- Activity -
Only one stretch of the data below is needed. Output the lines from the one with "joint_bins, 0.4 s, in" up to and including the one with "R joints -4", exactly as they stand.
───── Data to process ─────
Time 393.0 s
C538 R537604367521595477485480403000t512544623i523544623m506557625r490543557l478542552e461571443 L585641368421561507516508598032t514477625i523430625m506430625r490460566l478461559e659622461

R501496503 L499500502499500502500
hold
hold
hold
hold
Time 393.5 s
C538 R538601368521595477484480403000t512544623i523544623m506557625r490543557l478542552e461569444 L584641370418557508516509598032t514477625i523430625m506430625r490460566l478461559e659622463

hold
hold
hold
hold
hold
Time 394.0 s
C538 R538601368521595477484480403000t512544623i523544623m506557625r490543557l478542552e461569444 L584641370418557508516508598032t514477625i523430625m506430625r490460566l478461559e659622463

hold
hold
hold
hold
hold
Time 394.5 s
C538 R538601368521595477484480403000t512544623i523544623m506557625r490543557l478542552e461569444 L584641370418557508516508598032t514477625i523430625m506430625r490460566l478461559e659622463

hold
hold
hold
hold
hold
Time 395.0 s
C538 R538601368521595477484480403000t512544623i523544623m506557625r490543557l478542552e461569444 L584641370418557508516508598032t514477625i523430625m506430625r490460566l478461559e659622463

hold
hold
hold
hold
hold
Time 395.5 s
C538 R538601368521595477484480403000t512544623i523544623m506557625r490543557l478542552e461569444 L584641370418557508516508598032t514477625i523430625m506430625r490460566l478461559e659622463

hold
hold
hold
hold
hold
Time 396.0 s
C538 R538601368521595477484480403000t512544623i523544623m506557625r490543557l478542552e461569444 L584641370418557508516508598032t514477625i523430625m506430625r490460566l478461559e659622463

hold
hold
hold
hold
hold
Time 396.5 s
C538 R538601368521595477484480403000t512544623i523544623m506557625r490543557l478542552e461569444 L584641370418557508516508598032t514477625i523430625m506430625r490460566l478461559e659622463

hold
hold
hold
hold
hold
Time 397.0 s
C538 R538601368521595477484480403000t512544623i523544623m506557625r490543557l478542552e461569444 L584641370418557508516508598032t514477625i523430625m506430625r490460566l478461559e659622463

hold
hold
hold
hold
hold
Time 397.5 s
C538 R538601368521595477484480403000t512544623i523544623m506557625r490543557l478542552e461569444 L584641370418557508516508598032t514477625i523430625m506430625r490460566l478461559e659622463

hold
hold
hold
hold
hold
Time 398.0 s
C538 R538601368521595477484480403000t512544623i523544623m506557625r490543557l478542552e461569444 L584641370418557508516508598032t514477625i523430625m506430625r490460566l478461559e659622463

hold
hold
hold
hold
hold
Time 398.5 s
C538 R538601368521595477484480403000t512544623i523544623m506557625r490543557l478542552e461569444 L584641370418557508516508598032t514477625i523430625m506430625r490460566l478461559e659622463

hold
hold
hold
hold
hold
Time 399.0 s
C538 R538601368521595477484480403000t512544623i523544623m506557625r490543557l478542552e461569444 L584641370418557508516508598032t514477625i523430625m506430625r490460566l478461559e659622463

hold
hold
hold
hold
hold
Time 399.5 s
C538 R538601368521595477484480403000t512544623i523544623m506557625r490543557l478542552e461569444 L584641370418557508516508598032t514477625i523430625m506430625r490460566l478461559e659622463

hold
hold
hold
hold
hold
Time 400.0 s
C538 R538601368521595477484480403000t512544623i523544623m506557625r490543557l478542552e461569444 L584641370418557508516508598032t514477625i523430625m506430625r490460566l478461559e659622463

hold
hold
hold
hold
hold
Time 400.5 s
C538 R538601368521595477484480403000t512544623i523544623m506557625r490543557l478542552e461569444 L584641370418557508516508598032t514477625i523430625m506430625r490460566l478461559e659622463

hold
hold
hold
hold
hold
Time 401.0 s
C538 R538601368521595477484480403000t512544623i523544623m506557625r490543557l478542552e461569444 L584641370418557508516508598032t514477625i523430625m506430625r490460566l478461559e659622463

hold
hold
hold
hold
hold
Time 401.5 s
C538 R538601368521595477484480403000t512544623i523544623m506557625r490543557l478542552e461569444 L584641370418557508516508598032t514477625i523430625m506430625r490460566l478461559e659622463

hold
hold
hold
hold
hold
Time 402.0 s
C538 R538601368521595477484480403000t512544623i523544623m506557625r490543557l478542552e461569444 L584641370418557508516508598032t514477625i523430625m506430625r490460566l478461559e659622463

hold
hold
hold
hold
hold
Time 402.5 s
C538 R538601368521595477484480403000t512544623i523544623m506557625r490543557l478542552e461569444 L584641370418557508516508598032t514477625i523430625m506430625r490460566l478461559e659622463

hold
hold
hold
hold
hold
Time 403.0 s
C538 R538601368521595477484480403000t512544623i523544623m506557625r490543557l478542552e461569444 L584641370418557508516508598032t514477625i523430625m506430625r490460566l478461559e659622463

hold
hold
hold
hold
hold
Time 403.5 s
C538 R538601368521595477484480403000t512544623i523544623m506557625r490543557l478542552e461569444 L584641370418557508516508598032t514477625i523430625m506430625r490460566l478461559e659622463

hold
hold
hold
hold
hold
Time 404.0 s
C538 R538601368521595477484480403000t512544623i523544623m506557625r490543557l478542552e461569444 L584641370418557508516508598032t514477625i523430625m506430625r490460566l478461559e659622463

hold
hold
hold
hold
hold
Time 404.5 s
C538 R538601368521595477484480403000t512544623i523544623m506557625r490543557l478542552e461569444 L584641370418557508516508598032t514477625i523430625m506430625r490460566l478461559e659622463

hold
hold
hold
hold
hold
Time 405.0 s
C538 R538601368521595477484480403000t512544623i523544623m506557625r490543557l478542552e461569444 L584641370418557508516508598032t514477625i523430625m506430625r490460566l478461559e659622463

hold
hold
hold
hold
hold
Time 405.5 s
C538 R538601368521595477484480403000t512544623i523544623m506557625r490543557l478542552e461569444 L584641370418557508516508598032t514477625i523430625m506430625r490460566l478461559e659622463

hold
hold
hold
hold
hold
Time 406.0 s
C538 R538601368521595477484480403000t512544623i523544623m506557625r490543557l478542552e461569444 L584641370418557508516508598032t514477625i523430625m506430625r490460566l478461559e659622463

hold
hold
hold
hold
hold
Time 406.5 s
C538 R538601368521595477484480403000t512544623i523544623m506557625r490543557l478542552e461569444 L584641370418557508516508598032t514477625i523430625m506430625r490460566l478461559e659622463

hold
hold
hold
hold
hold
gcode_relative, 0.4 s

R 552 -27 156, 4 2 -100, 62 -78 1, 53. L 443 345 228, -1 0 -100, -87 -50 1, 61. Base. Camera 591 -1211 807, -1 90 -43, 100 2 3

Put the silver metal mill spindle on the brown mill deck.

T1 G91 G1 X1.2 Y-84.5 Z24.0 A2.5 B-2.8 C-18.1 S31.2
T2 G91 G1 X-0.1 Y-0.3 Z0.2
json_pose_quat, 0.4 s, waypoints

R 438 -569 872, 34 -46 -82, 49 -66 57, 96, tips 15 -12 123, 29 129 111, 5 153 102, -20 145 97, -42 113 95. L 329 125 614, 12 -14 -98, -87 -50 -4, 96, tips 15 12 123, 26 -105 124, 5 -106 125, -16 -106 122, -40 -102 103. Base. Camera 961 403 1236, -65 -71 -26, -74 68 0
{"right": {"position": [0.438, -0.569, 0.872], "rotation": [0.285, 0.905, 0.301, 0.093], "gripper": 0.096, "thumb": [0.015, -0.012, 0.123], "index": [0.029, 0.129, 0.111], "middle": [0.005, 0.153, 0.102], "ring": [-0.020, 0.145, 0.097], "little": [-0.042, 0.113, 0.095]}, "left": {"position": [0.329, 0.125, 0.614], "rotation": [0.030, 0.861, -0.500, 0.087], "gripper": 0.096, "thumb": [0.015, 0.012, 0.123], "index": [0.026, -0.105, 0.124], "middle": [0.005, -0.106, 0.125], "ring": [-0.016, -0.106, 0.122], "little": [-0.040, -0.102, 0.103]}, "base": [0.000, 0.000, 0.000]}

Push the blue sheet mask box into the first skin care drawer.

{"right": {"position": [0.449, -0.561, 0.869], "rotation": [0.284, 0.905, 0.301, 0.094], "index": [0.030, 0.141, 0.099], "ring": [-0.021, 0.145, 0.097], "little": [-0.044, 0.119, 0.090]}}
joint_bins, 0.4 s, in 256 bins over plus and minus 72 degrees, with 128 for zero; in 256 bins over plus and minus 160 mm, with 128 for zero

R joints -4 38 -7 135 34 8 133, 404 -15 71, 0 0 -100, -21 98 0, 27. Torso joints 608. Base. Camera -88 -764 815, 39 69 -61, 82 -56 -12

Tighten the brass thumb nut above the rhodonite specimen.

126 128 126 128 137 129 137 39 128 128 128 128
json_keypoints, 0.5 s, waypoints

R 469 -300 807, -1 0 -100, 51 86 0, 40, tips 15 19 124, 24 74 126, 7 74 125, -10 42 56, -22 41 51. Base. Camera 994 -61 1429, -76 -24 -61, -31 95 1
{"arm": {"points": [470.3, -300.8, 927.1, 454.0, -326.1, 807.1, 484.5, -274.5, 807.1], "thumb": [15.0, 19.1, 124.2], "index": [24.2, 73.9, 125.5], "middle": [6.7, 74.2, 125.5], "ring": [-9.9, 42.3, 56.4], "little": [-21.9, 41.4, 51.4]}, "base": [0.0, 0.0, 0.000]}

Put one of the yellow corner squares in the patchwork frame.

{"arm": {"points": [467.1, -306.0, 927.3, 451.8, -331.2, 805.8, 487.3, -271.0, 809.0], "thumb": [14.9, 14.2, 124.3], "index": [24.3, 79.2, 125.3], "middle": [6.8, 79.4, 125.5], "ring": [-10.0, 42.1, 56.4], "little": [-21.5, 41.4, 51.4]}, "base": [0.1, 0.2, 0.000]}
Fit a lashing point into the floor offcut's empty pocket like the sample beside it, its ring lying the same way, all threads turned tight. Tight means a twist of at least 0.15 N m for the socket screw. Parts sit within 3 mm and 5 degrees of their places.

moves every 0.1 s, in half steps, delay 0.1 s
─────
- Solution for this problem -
joint_bins, 0.4 s, in 256 bins over plus and minus 72 degrees, with 128 for zero; in 256 bins over plus and minus 160 mm, with 128 for zero

R joints -4 38 -7 135 34 8 133, 404 -15 71, 0 0 -100, -21 98 0, 27. Torso joints 608. Base. Camera -88 -764 815, 39 69 -61, 82 -56 -12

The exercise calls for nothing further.